SKETCHBOOK TRAVELER: Regional Suites of Individual Prints

American landscape painting was born not on the easel of Thomas Cole, but in the sketchbooks of British military officers like Thomas Davies and Governor Pownall during the French and Indian War. Elaborated by professional artists such as Paul Sandby, these North America vistas published in London as Scenographia Americana motivated a new generation of artists such as William and Thomas Birch, Joshua Shaw, William Guy Wall and Samuel Seymour to expand the Grand Tour aesthetic to the New World, again in the form of prints created for popular consumption. J.M.W. Turner cut his teeth translating topographical drawings of the Second Anglo-Mysore War for a booming art-publishing industry.

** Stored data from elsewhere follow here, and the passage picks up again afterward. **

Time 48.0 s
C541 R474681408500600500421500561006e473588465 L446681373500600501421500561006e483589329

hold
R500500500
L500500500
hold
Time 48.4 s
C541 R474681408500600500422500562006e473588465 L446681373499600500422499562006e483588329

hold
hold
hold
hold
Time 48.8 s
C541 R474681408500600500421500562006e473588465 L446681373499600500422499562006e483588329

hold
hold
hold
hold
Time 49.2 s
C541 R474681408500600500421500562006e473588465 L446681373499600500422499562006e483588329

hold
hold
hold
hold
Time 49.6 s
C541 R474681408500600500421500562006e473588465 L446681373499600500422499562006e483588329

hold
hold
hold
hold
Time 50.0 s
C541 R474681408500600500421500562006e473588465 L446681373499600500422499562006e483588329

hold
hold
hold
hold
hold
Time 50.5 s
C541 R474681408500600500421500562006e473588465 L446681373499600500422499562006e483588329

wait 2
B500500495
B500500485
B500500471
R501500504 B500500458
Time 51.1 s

Albert Bierstadt, F.E. Church and Thomas Moran all translated their grand visions of South America and the Rocky Mountain West into chromolithographs and etchings. In 1872 and 1874,  Appleton & Company released William Cullen Bryant’s Picturesque America; a compendium of scenic destinations across the United States. Its publication coincided with the rise of a tourism industry that delivered visitors to natural wonders that a nascent environmental movement hastened to protect.

A new set of prints is now being developed, built on this tradition. Drawn from my painting-journals, like the Sketchbook Traveler books produced by Schiffer Publishing, these individual prints celebrate personal travel with an environmentally mindful expeditionary spirit.